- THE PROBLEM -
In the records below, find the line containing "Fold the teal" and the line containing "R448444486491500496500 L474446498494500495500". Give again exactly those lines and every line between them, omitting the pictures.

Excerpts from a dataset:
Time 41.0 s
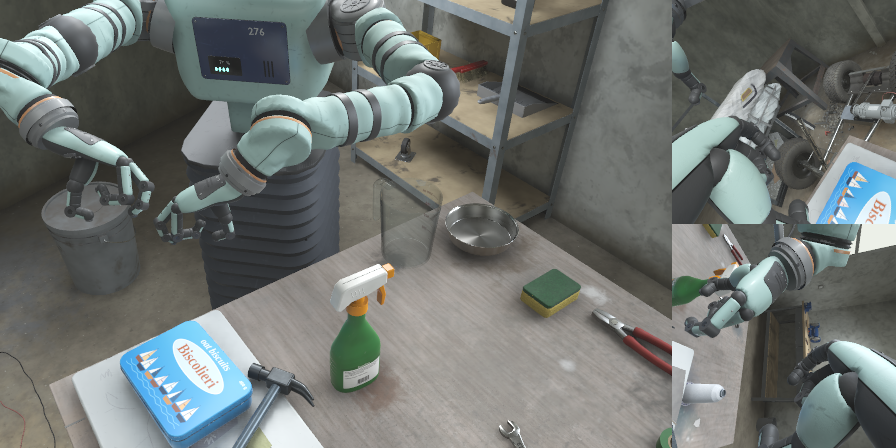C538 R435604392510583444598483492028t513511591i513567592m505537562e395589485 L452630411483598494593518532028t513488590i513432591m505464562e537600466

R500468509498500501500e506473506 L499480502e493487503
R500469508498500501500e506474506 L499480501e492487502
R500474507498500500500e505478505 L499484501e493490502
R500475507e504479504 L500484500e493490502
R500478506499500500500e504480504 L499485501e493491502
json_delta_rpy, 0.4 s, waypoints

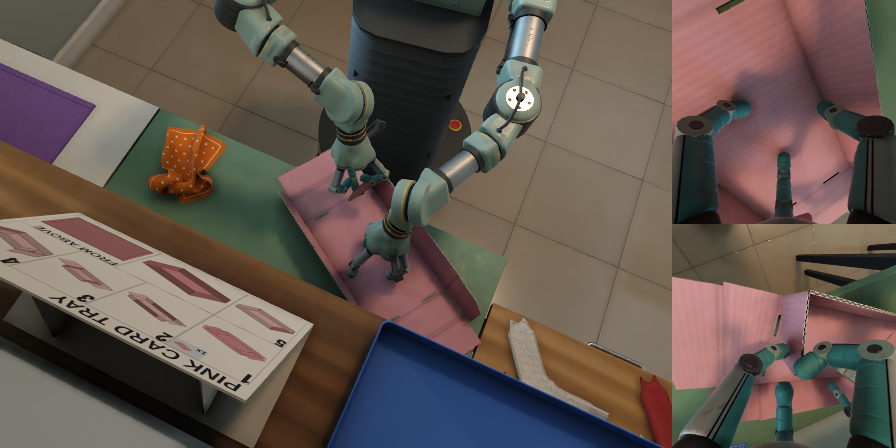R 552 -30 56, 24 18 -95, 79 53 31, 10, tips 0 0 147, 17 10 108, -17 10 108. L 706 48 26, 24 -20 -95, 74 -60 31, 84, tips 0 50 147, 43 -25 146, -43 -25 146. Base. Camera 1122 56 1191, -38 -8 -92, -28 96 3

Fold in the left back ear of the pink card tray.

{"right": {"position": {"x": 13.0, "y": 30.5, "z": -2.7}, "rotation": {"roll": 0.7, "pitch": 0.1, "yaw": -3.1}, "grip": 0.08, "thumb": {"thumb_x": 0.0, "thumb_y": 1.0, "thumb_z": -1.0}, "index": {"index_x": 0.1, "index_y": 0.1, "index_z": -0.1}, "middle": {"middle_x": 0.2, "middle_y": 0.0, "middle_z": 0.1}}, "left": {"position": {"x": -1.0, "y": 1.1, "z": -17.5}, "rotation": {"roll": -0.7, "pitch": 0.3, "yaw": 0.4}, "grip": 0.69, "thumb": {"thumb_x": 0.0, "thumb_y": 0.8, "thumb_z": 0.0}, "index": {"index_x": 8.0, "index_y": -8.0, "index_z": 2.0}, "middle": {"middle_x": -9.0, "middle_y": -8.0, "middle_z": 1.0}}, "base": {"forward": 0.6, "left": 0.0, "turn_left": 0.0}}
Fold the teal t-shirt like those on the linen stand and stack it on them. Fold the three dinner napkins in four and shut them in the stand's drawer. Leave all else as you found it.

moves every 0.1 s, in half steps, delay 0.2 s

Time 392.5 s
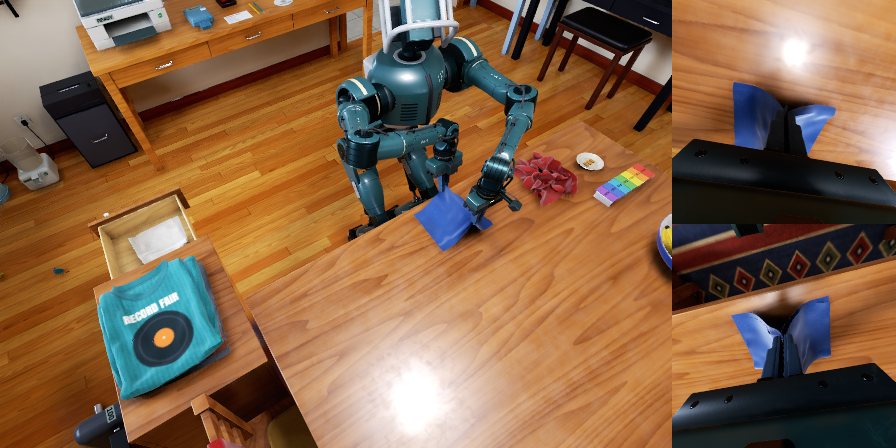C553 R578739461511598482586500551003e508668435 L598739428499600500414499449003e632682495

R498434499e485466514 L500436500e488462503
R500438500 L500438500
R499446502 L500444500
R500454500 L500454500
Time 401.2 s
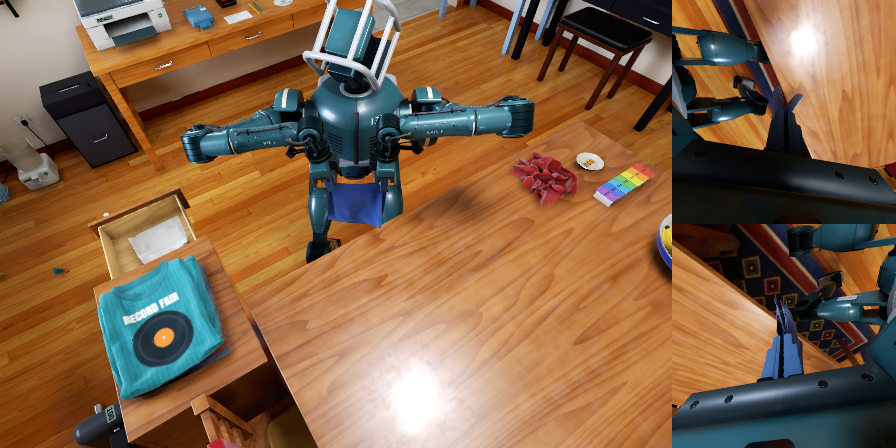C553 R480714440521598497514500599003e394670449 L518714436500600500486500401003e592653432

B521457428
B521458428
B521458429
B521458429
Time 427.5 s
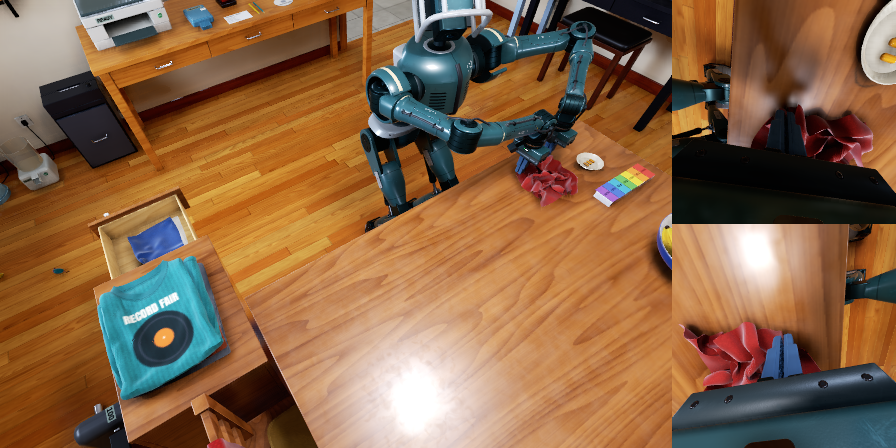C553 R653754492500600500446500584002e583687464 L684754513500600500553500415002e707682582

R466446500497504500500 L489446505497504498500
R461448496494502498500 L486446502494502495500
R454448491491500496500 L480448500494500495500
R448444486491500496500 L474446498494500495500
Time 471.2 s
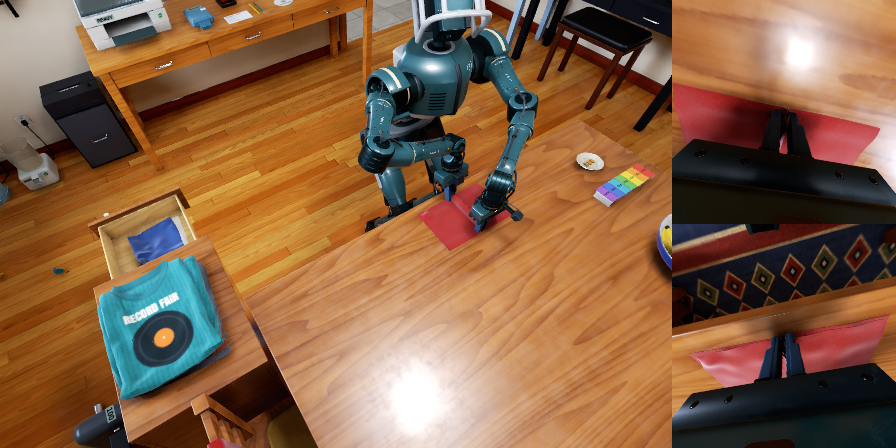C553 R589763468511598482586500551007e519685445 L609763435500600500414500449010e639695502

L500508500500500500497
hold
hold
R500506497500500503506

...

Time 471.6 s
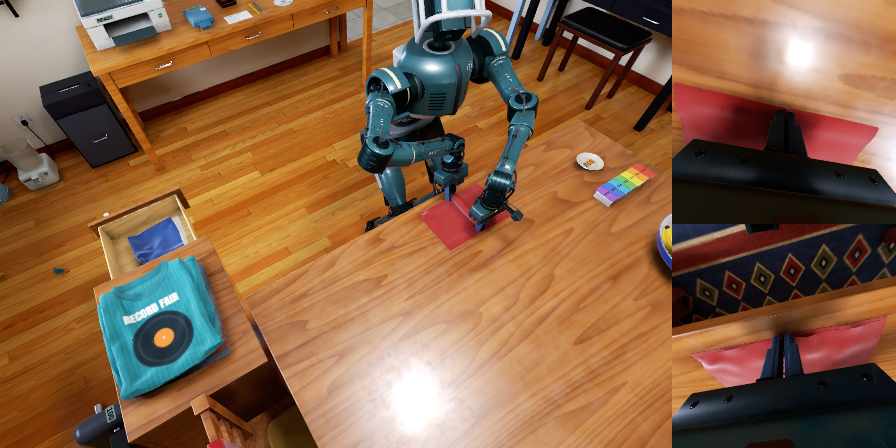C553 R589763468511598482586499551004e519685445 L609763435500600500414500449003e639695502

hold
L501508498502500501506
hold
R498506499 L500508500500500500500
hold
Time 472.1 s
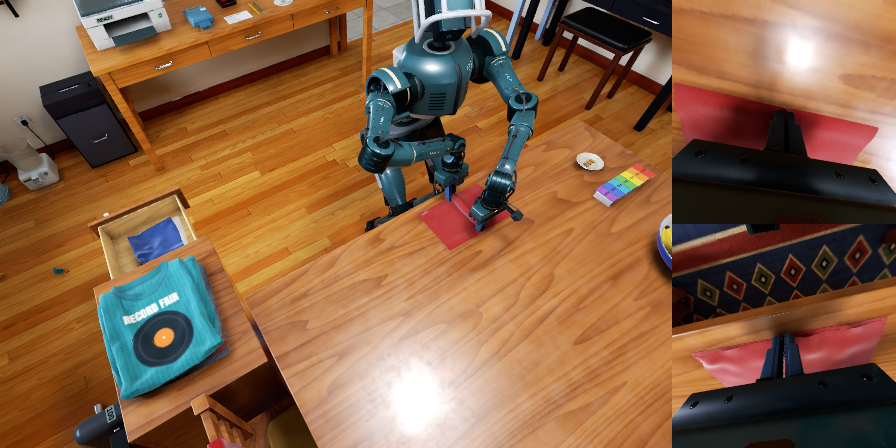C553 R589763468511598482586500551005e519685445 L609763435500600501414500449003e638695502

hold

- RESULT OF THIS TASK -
Fold the teal t-shirt like those on the linen stand and stack it on them. Fold the three dinner napkins in four and shut them in the stand's drawer. Leave all else as you found it.

moves every 0.1 s, in half steps, delay 0.2 s

Time 392.5 s
C553 R578739461511598482586500551003e508668435 L598739428499600500414499449003e632682495

R498434499e485466514 L500436500e488462503
R500438500 L500438500
R499446502 L500444500
R500454500 L500454500
Time 401.2 s
C553 R480714440521598497514500599003e394670449 L518714436500600500486500401003e592653432

B521457428
B521458428
B521458429
B521458429
Time 427.5 s
C553 R653754492500600500446500584002e583687464 L684754513500600500553500415002e707682582

R466446500497504500500 L489446505497504498500
R461448496494502498500 L486446502494502495500
R454448491491500496500 L480448500494500495500
R448444486491500496500 L474446498494500495500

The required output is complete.